I went to a mid-July barbecue after work last night, that most languid and familiar celebration of the heat and length of days. People had brought an equally familiar range of beers along: Deschutes Mirror Pond, Full Sail Session, Sierra Nevada Pale. There were even a few Private Reserves floating around. These are all good beers (even the Hanks, in which the sweet flavor of nostalgia overwhelms the more insipid qualities of the lager), and compared to what you'd have found a generation ago on back porches, we certainly have nothing to complain about.
This is not a climate of extreme heat, though, and even our mildest beers are cloaked in the malt and hops that will satisfy on cloudy 60 degree June days. As a result, we have failed to exploit one brewing niche that brewers some hot regions offer--the German-style pilsner.
The original Bohemian (Czech) pilsners are fairly serious beer--and one of my favorite styles. They generally weigh in at just 5%, but they have fairly high residual sugars, giving the beer body and heft. And then of course, there are the famous spicy Saaz hops, generally as sharp as we like them here on the West Coast. An amazing style, but like our summer beers, they are not ideal for a back yard session.
German pilsners differ in that they are drier and slightly less hoppy. They are no less strong, but lack the body of the Czech cousins and so seem lighter. The hopping is generally milder, too--definitely strong enough to delight the tongue but, like our pale ales, not aggressively bitter.

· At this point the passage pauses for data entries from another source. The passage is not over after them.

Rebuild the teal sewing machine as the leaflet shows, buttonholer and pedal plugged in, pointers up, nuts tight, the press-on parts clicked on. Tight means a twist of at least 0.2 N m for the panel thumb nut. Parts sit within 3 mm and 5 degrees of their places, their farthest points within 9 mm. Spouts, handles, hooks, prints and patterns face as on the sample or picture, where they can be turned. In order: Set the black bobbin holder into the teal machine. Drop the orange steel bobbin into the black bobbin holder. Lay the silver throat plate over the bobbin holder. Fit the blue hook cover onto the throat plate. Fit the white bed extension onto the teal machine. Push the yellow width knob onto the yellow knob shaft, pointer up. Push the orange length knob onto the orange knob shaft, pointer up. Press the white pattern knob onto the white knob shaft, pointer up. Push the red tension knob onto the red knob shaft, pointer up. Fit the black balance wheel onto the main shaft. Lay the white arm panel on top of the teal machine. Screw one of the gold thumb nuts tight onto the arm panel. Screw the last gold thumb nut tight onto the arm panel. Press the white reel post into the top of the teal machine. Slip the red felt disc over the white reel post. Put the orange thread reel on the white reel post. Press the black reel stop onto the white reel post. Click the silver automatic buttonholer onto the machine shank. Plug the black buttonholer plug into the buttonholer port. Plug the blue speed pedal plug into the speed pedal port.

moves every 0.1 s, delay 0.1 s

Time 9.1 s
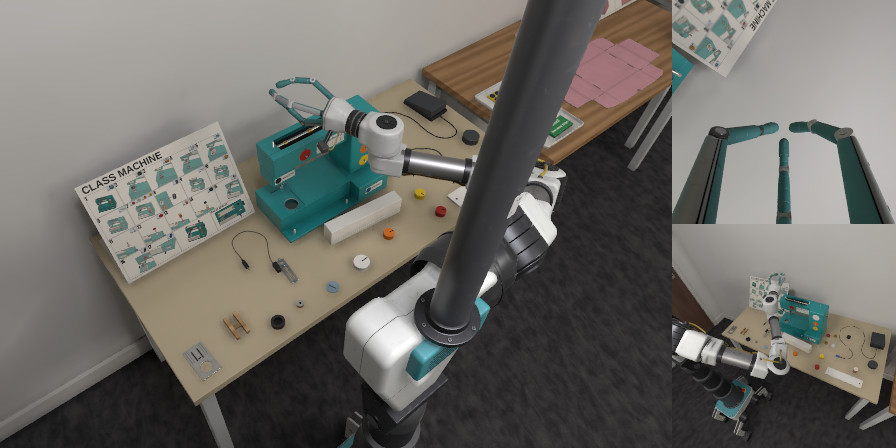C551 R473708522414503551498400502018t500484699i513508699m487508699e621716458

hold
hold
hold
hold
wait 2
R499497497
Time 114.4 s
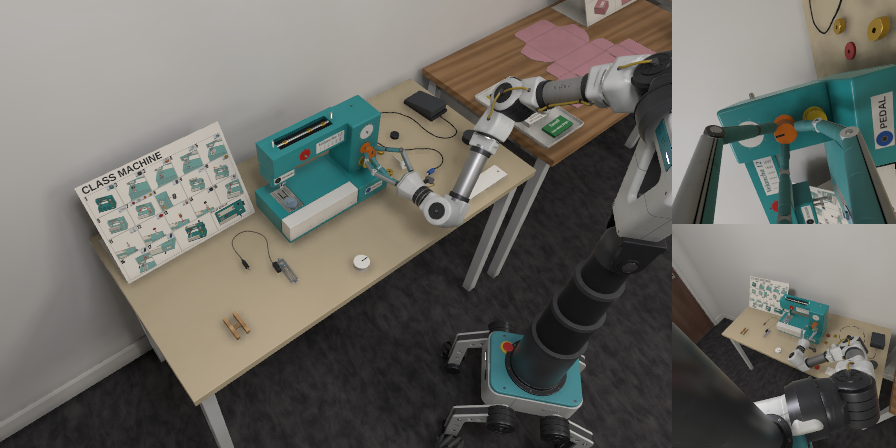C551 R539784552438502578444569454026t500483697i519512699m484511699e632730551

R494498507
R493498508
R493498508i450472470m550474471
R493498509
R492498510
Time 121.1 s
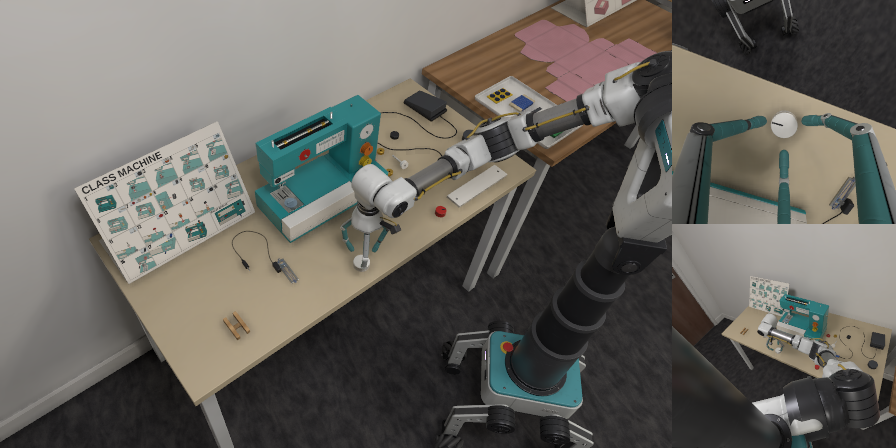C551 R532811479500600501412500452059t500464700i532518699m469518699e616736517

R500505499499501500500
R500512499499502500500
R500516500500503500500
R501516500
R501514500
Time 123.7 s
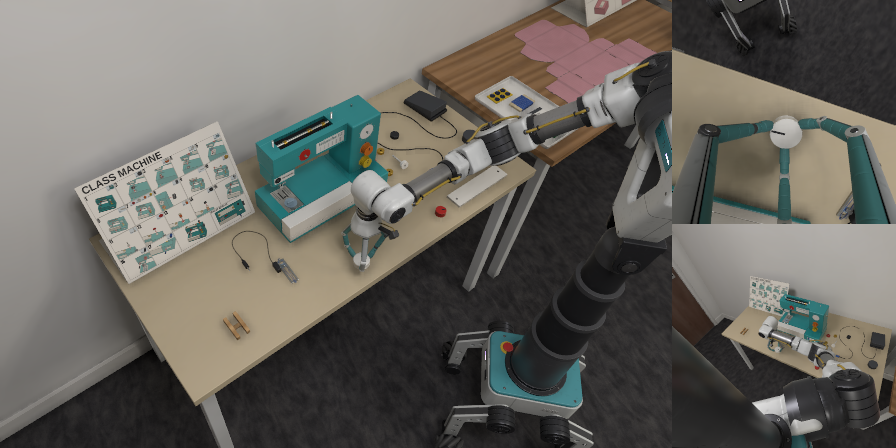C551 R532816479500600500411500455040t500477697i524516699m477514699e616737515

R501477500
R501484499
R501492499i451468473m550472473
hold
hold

A summer beer needs to be no less flavorful than any other beer, it just needs to be light and refreshing. But so often, to get the "light," breweries offer a watery, uninteresting beer. It's fine on a hot day, and maybe even preferable to something heavier and tastier, but it's not ideal.

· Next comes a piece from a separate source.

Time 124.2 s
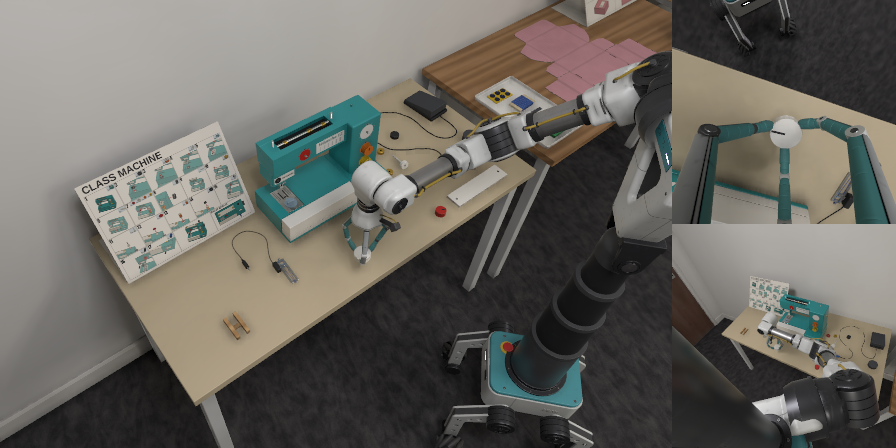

I recently tried a Schwelmer Pils, and in it found exactly the beer I wish was readily available in sixers here. It would have been perfect last night. It is light, but wonderful rich with flavor and aroma. The nose is floral almost to the point of being perfumy; I even detect a note of honey, which enhances the overall summery vibe. The malt is perfectly clean (it's a German beer, after all), but there is just the smallest touch of biscuity, honeyish sweetness. The hops are not strong but varied, with herbal notes, peppery spice, and that floral quality evident in the noes. It is crisp and dry at the finish, which is where the beer earns its hot-weather stripes. Heavier beers end with a fuller note--sometimes resinous, if they're hoppy--and this does not cool and refresh.
We have grown accustomed to thinking of light pilsners as a compromise, a product of marketing rather than brewing. But it doesn't have to be this way. Make a beer like Schwelmer Pils, and barbecuers will beat a path to your door.